The engine is using terminalStateEval, not evaluate, to realize if the game has ended. Therefore the library will not automatically assume that a call to evaluate that returns positive of negative infinity necessarily translates to a terminal state.

This means that you are free to use positive or negative infinities as valid return values of evaluate to simply denote hugely favorable or hugely unfavorable non-terminal states during the course of the game. In other words, as long as terminalStateEval returns null, then the state is understood to be non-terminal, regardless of the return value of evaluate.

Also, you are not required to use negative values for game states that are unfavorable to the moving player. Simply returning a low value in such a case is enough. In short, you have total freedom in deciding what's the numerical range of your evaluate function. Much like you have total liberty in deciding what's the range of your terminalStateEval function. This being said, I think a reasonable approach would be that evaluate always returns values in an interval that lies strictly within the interval defined by the lowest possible and the highest possible value that terminalStateEval may return.

By having the contract that evaluate and terminalStateEval always evaluate from the perspective of the moving player we dispense with the minmax algorithm-specific notions of "maximizing" and "minimizing" players. Naturally, the internal implementation of the algorithm uses these concepts, but the client programmer is not exposed to them. Also note that since all that's passed to the evaluate or the terminalStateEval functions is a gameState object, you should structure game state objects in such a way that they encode the information of which player moves next.

The reason the engine accepts two functions that deal with evaluation is that these two functions serve different purposes and should have different execution profiles:

  • terminalStateEval is used to establish if a game state is terminal or not, and (if it's terminal) the score of the game
  • evaluate is used to evaluate a non-terminal game state.

There's nothing subjective or AI-ish about terminalStateEval, hence it should be very fast and be considered part of the rules of the game.
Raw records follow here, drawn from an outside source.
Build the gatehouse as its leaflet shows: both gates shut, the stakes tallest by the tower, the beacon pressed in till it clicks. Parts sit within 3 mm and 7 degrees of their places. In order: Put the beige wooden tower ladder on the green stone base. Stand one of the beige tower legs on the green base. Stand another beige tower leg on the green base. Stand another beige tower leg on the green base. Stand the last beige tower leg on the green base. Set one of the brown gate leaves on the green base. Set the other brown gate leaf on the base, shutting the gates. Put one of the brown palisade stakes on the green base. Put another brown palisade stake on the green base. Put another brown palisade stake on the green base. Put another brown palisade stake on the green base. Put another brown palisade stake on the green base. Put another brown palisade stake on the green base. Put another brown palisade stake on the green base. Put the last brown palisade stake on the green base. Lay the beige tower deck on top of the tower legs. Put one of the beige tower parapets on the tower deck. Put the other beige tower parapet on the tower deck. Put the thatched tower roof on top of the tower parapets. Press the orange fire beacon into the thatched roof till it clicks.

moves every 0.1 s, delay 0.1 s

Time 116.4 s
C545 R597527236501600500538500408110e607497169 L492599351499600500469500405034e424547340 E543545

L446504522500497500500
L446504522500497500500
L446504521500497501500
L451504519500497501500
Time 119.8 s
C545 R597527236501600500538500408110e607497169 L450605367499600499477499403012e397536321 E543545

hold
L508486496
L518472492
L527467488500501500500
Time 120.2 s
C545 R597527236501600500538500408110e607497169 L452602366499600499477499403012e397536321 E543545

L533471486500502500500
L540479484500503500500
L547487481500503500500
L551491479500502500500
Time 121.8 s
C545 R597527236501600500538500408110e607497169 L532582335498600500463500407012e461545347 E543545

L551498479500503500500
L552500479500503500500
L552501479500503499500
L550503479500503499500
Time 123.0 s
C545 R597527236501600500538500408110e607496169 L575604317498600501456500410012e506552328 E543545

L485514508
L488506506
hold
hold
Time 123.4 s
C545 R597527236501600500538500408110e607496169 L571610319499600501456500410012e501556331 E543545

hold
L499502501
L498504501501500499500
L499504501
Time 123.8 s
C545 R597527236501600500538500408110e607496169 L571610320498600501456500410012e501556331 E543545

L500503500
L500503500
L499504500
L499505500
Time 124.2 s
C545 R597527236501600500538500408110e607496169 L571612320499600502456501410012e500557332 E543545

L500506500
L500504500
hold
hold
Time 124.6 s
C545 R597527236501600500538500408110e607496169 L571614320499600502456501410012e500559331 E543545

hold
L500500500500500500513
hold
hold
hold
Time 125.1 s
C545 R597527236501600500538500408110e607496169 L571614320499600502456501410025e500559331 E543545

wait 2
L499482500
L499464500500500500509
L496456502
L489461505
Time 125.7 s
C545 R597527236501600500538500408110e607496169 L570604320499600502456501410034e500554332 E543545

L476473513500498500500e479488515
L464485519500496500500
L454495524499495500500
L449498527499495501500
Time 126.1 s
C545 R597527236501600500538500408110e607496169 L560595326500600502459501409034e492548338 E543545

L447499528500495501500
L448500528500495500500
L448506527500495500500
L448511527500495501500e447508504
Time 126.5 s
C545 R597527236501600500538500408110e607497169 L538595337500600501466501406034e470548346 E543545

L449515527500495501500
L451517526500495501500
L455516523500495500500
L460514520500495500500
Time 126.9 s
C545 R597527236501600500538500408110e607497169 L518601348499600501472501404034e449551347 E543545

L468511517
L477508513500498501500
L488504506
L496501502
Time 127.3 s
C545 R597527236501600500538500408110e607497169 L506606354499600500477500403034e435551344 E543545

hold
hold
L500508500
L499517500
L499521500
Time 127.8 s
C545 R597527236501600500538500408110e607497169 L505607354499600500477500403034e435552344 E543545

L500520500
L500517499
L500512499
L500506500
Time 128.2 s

In contrast, evaluate is where heuristics, subjective evaluation of positions and AI-ish stuff come into play. You would want to make evaluate reasonably smart but not too heavy as it is better to have a more lightweight evaluate function and be able to descend into a higher ply depth (ply is described in the next section), than to have an exhaustive but slow evaluate that will lead you to reduce the ply depth (so as to keep the total minmax running time reasonable).